In the survey 22% of respondents said they feel they have personally experienced bias in recruitment processes due to their race or ethnicity, while 67% of BME respondents said they are finding it difficult or very difficult to return to work, compared to 57% white British respondents.

Elizabeth Donnelly, CEO of the Women’s Engineering Society said: “Sadly, while the results of this survey are concerning, they are not surprising. We have seen that worryingly, STEM professionals from under-represented ethnicities find it more difficult to return to work and additionally, women are six times more likely to state that a lack of flexibility in working hours to allow for childcare responsibilities is a barrier to return.

“Many of these professionals took a career break for reasons outside of their control, but now, due to changing circumstances, are ready to get back to work. They are a highly educated, highly experienced and highly diverse group of STEM professionals who should not be overlooked.
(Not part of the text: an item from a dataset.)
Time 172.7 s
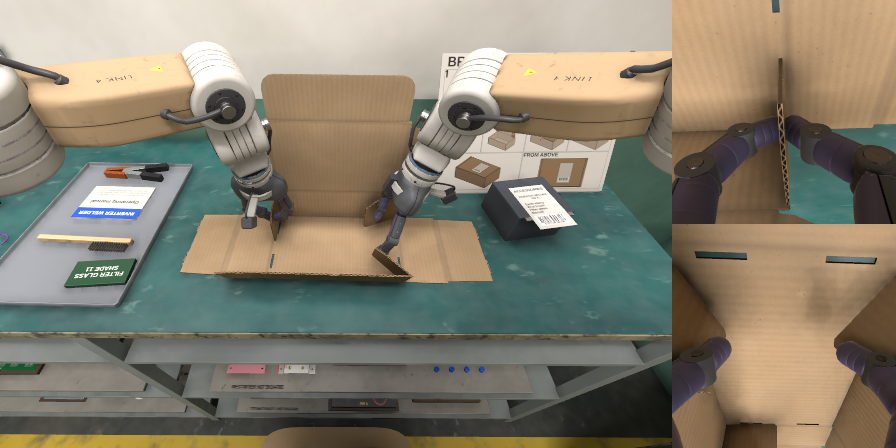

STEM organisations, industry leaders and hiring managers need to take note and think more broadly about how they access this hidden talent pool, giving talented professionals a fair chance.”

Haley StoreyHaley Storey, from Hampshire, is now in an engineering role after being away from the industry for 17 years. Haley took part in one of STEM Returners programmes with BAE Systems based in Portsmouth. After completing a 12-week placement working on a Type 45 Destroyer, she has now joined the company permanently as a Project Engineer, helping to find engineering solutions during ship maintenance or upkeep periods.

“I left my role as a production manager in 2003 when I started my family,” Haley said. “I was self-employed after that but as my role wasn’t related to engineering, I couldn’t see a way to get back in when I wanted to restart my career.

“The STEM Returner scheme seemed to be directed at people just like me – someone who had previously been in a technical job but had been away for a period of time.

“My CV would probably not have made the first round of the recruitment process, but the scheme enabled me to work alongside an experienced engineer and I was able to learn from him and get to grips with the workings of a large organisation. 

“Career breaks should not put good people at the bottom of the list – we still have ability, knowledge and often transferable skills so it would be great for that to be recognised.”

Rebecca Pearce, BAE Systems Maritime Services, added: “Over the years we’ve recruited fantastic talent that we wouldn’t normally have had access to. We really want to celebrate the success and calibre of candidates we’ve recruited through the STEM Returner programme, and to recommend that more people use this method of recruitment.”